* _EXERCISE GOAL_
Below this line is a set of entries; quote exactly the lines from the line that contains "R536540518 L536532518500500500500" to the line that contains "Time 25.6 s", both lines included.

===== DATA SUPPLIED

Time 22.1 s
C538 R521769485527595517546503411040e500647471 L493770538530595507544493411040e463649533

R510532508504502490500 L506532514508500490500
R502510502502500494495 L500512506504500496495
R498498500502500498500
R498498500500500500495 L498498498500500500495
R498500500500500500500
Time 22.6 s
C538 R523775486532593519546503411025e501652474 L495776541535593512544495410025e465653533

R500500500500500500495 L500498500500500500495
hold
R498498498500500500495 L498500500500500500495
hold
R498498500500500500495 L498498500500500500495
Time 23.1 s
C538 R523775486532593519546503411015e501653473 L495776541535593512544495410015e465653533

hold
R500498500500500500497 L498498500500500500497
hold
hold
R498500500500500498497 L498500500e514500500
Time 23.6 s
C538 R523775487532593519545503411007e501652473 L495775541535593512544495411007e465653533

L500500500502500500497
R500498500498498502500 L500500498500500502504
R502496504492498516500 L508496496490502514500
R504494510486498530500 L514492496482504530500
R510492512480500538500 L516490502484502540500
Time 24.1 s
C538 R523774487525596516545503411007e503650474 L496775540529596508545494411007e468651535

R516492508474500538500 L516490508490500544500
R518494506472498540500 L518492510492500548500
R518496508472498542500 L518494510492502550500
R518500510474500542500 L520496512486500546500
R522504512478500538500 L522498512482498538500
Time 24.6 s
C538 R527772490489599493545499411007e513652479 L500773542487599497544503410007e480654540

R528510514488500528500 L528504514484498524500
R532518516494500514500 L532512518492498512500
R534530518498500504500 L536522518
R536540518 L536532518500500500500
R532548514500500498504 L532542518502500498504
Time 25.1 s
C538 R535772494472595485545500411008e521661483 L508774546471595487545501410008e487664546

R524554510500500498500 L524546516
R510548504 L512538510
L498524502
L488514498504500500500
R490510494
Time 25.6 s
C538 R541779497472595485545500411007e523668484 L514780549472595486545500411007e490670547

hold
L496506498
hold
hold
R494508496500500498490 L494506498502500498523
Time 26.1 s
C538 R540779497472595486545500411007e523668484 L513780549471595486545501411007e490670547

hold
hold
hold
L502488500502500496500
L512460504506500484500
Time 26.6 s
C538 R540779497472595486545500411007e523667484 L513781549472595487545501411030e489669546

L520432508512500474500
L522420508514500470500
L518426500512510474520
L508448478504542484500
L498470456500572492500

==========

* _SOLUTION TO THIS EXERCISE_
R536540518 L536532518500500500500
R532548514500500498504 L532542518502500498504
Time 25.1 s
C538 R535772494472595485545500411008e521661483 L508774546471595487545501410008e487664546

R524554510500500498500 L524546516
R510548504 L512538510
L498524502
L488514498504500500500
R490510494
Time 25.6 s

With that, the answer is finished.